Вырежете? — переспросил наш молчун — и вдруг схватился за голову. К счастью, потому что именно в этот момент его пронзила совершенно дикая боль, она и уберегла его от душевного краха, который был бы неминуем, когда он узнал о своей болезни и предстоящей операции. Он просто не успел сосредоточиться на мысли о том, как это его угораздило попасть в такую историю: сейчас он мечтал только о том, чтобы утихла боль, и готов был отдать не только опухоль, но и голову, если бы это помогло. Да, сказал хирург: он был в больнице специалистом по головам, хотя, если так складывалось, не падал в обморок и перед операцией на бедре, — да, вырежем, — и глаза у него блеснули, словно в них отразилось холодное сияние тех замечательных скальпелей, о которых он как раз думал.
И опухоль действительно вырезали без промедления, потому что она росла очень быстро и любая отсрочка принесла бы только вред, операция же для такого молодого организма — сущий пустяк. И если бы не рецидив, то в самом деле все было бы о’кей — нет опухоли, нет проблемы; но опухоль появилась снова, и наш молчун, третьим из выпускников того провинциального вуза — двое погибли в автодорожной аварии — покинул это небытие.

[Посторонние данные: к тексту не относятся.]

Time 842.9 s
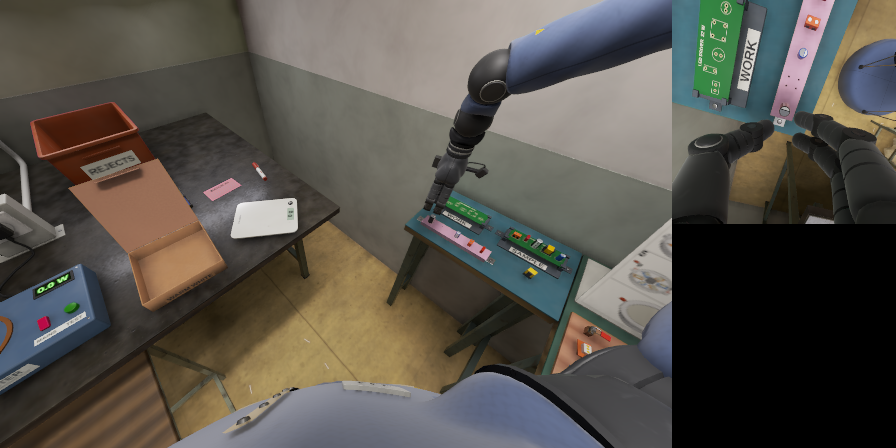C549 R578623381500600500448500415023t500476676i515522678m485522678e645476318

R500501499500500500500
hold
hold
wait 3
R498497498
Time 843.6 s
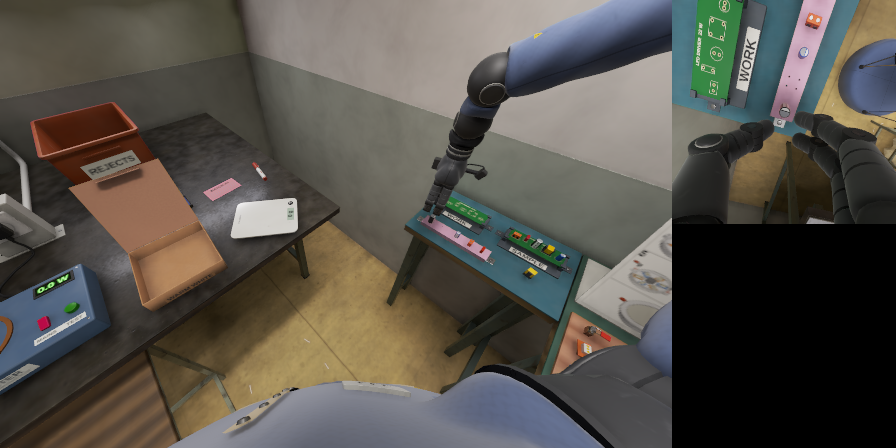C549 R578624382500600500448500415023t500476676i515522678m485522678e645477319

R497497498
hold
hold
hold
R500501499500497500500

Девушка наша, оставшись одна, пару лет прожила в Будапеште, но так и не нашла себе партнера. Попадались, конечно, мужчины, которые были все еще не женаты, то есть не попались на крючок в положенное время, но ведь это в основном экземпляры с какими-нибудь психическими отклонениями. В самых простых случаях это — зависимость от выпивки, от лекарств, в более сложных — шизофрения, маниакальная депрессия. То они были с ней невероятно ласковы, то преследовали, не отпускали ни на шаг. Жизнь у нее становилась, как в каких-нибудь американских психологических ужастиках, про которые она до сих пор думала, что американские сценаристы высасывают их из пальца, чтобы загрести гонорар и месяц-другой провести на Багамах. Но оказалось, все это — чистая правда, и, например, мужчина, о котором идет речь, в самом деле ходил за ней по пятам, так что по сравнению с этим то, что она испытала раньше, когда за ней ухаживал наш парень, было, можно сказать, ничего, детские шалости. Мужчина в полном смысле слова выслеживал ее, а дома, стоя над ней, словно следователь, допытывался: что ты делала на улице Хайош? А она даже не могла ничего толком ответить, потому что не слишком хорошо знала будапештские улицы, и только мычала неопределенно. Ага, я же сказал, ага, я так и знал, — и он набрасывался на нее с кулаками и наносил ей телесные повреждения, которые в течение восьми дней[23] никак не могли зажить, а потому он запирал ее на восемь дней в квартире и отпускал, лишь убедившись, что с такими следами побоев к врачу идти уже бесполезно. Вообще-то он не так уж опасался этих медицинских освидетельствований: врач ведь тоже мужик, ворон ворону глаз не выклюет. Врачи тоже дома колотят жен, а когда надоест, детей. Мужики должны держаться вместе. Так что девушку нашу он запирал дома больше из перестраховки: ведь может попасться и врач-женщина или гомик, зачем ему лишние неприятности. Неприятностей в жизни и так хватает; да что далеко ходить: вот хоть эта баба.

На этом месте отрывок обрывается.